Diese Tierart kommuniziert mit lauten, hohen Schreien, die durchaus eine Art Namensfunktion besitzen. Forscher arbeiten derzeit an Sprachmodellen, die anhand aufeinanderfolgender Laute vorhersagen können, welche Rufe folgen. Dies würde auf eine strukturierte Grammatik hinweisen – zumindest in sehr rudimentärer Form. Ein solches Verständnis könnte den Grundstein legen, um menschliche und tierische Kommunikation in eine gemeinsame, einheitliche Sprache zu übersetzen oder zumindest vergleichbar zu machen, was ein Meilenstein in der Wissenschaft wäre. Der Coller Dolittle Challenge und die Zukunft der Mensch-Tier-Kommunikation Der Coller Dolittle Challenge ist ein langfristiges und prestigeträchtiges Projekt, das Teams weltweit dazu auffordert, die erste echte Zweiwegkommunikation mit Tieren herzustellen.

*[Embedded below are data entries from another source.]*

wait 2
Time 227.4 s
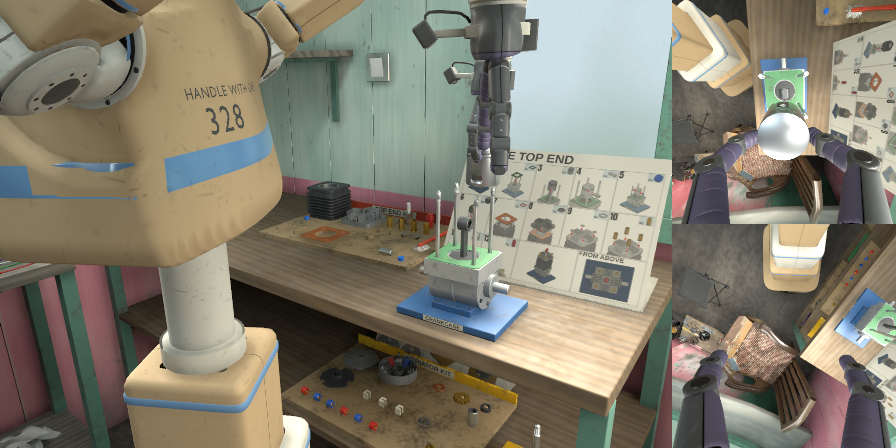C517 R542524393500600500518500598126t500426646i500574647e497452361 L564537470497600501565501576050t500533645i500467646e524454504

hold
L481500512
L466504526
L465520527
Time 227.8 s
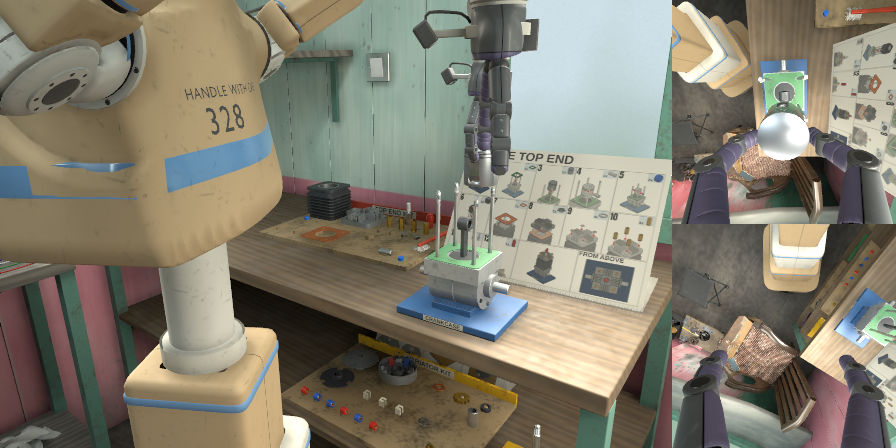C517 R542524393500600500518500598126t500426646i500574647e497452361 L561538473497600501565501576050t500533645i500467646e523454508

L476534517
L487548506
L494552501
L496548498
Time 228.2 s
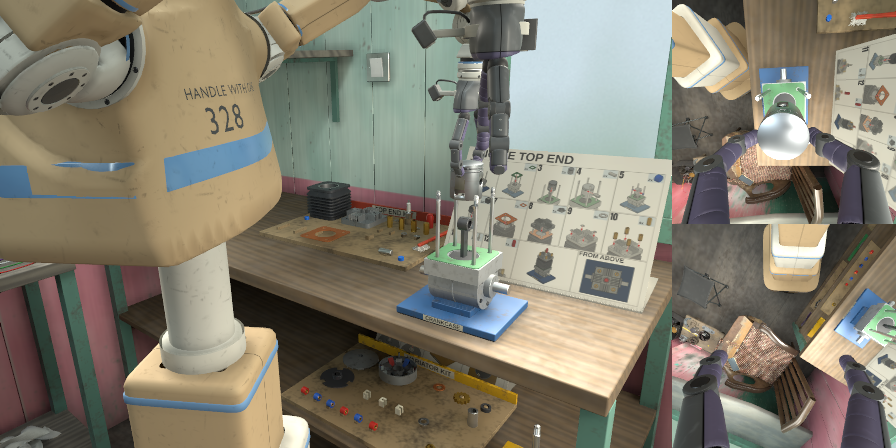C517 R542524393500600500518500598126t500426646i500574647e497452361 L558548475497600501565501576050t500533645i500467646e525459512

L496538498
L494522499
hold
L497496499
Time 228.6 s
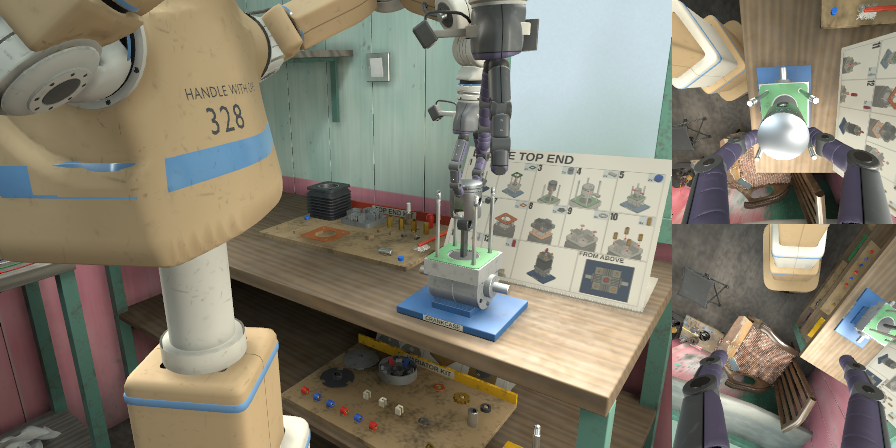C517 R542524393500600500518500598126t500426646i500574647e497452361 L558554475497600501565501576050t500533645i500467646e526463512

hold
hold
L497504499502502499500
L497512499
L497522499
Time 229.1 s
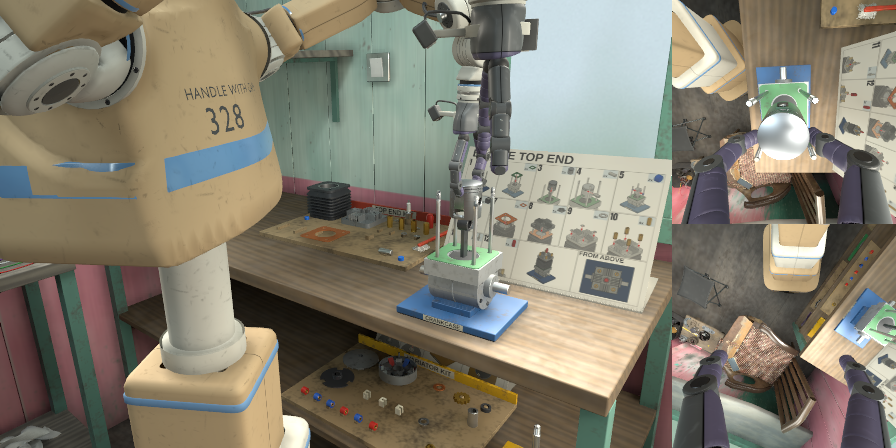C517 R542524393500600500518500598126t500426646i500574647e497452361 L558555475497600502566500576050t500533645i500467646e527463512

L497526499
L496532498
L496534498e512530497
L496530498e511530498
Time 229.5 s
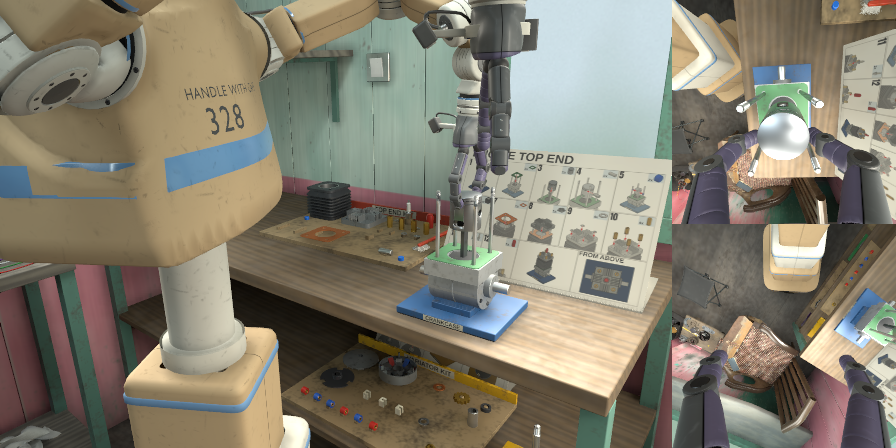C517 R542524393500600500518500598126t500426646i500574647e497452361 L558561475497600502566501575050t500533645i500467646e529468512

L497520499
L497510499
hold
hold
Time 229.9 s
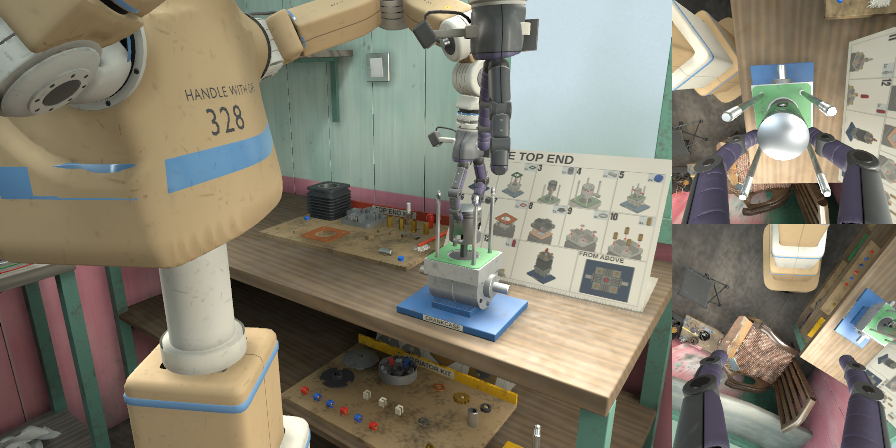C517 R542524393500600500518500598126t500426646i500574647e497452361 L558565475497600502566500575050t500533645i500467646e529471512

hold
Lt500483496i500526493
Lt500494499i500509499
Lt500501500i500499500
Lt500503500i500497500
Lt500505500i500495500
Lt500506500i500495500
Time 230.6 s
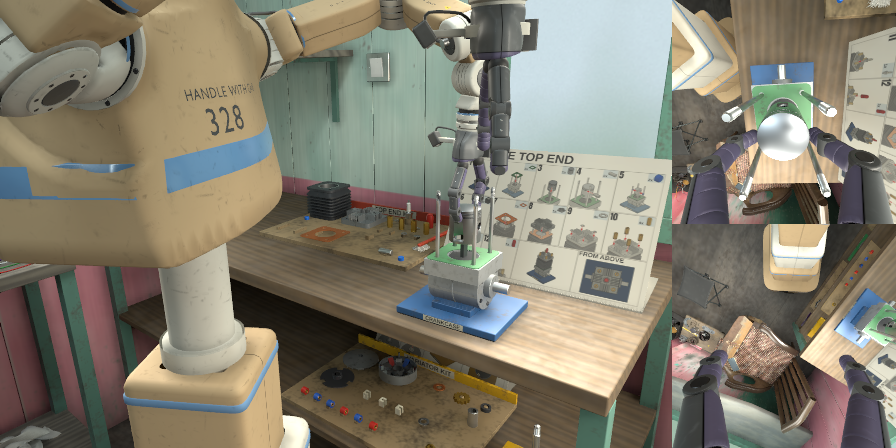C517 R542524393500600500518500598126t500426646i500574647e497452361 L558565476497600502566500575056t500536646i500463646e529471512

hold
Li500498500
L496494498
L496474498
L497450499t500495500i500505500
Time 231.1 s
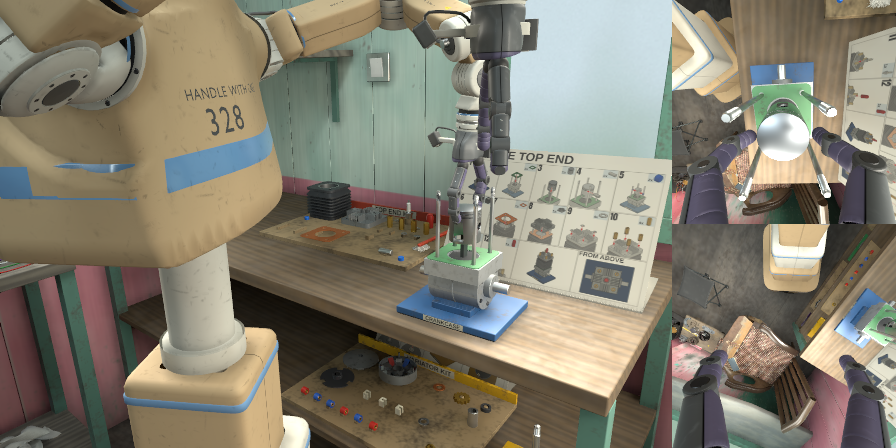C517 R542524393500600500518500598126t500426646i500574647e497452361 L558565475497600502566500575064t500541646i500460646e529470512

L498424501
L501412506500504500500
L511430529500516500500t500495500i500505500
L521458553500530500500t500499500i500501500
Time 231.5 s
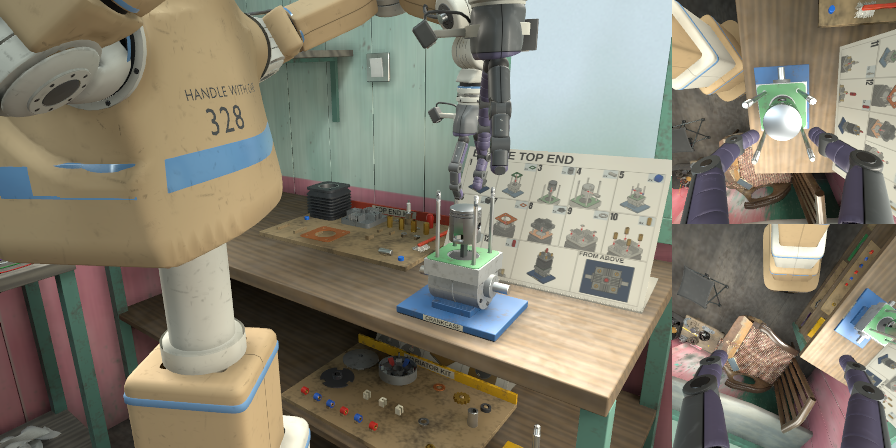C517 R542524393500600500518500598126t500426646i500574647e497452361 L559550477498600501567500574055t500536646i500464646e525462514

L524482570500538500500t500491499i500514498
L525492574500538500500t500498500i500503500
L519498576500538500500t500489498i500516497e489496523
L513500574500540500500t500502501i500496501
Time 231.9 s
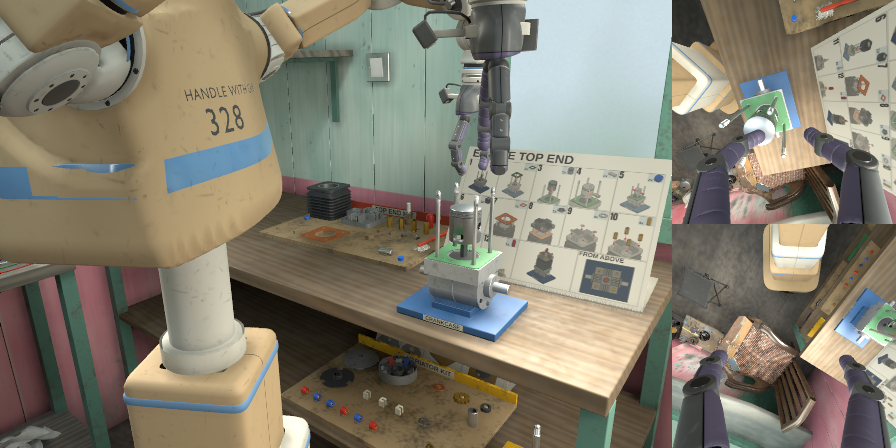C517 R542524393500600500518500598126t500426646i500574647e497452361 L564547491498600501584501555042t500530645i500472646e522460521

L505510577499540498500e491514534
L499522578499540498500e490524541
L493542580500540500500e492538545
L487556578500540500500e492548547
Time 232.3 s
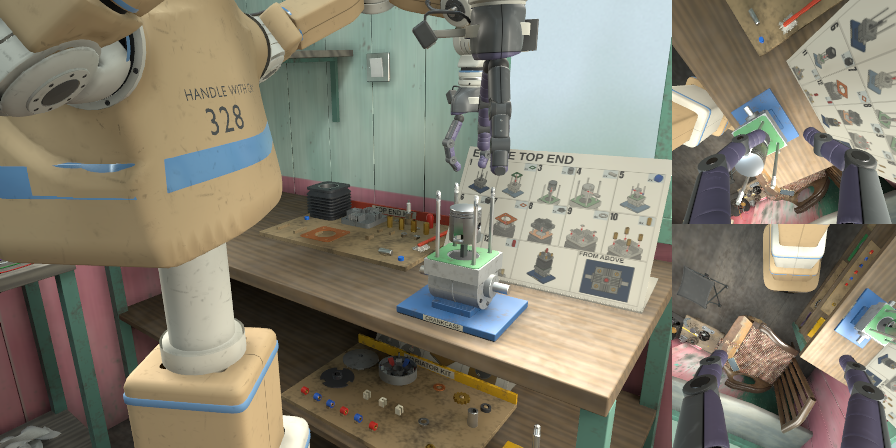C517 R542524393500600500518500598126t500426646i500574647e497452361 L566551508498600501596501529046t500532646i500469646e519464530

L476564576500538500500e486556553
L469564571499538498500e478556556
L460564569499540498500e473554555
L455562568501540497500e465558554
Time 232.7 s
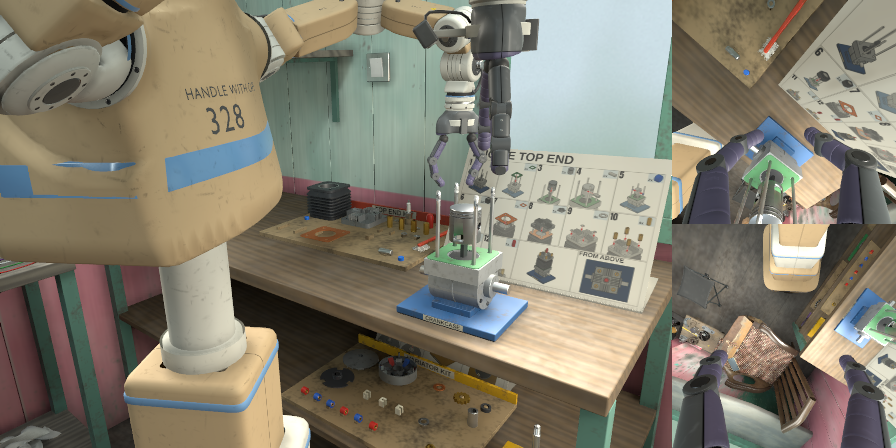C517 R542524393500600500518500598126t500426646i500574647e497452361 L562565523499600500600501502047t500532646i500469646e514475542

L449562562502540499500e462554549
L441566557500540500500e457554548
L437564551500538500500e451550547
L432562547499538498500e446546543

Mit bis zu 10 Millionen US-Dollar Preisgeld bietet es die Ressourcen für intensive Forschung und innovative Ansätze. Dabei zeigt die Vergabe des Dolittle Prizes für Frühstadium-Fortschritte, wie vielfältig und vielversprechend die aktuellen Projekte sind. Die Kombination aus KI, Robotik und Verhaltensbiologie verändert das Verständnis von Kommunikation grundlegend. Experten wie Yossi Yovel sind überzeugt, dass die bisher fehlenden Werkzeuge nun erstmals verfügbar sind, um langlebige, bedeutungsvolle Dialoge mit Tieren etablieren zu können. Solche Kommunikation würde nicht nur wissenschaftliche Erkenntnisse voranbringen, sondern auch das gegenseitige Verständnis zwischen Menschen und Tieren auf eine neue Ebene heben.
Ausblick Obwohl wir noch weit davon entfernt sind, ein umfassendes „Gespräch“ mit Tieren zu führen, stehen wir vor dem Durchbruch, ihre komplexe Kommunikationswelt aus einer anderen Perspektive zu erleben. Es ist anzunehmen, dass Tiere auf ihre Weise „sagen“ können: „Ich bin hier“, „Mir geht es gut“ oder „Das ist verwirrend“. In den kommenden Jahren könnten KI-Systeme bereits in der Lage sein, diese einfachen, aber bedeutsamen Botschaften mit erstaunlicher Präzision zu erkennen und zu übersetzen. Diese Entwicklungen eröffnen nicht nur neue wissenschaftliche Horizonte, sondern stellen auch eine Chance für einen respektvolleren Umgang und wertschätzenden Dialog mit anderen Lebewesen dar – die vielleicht gar nicht so fremd sind, wie wir lange dachten.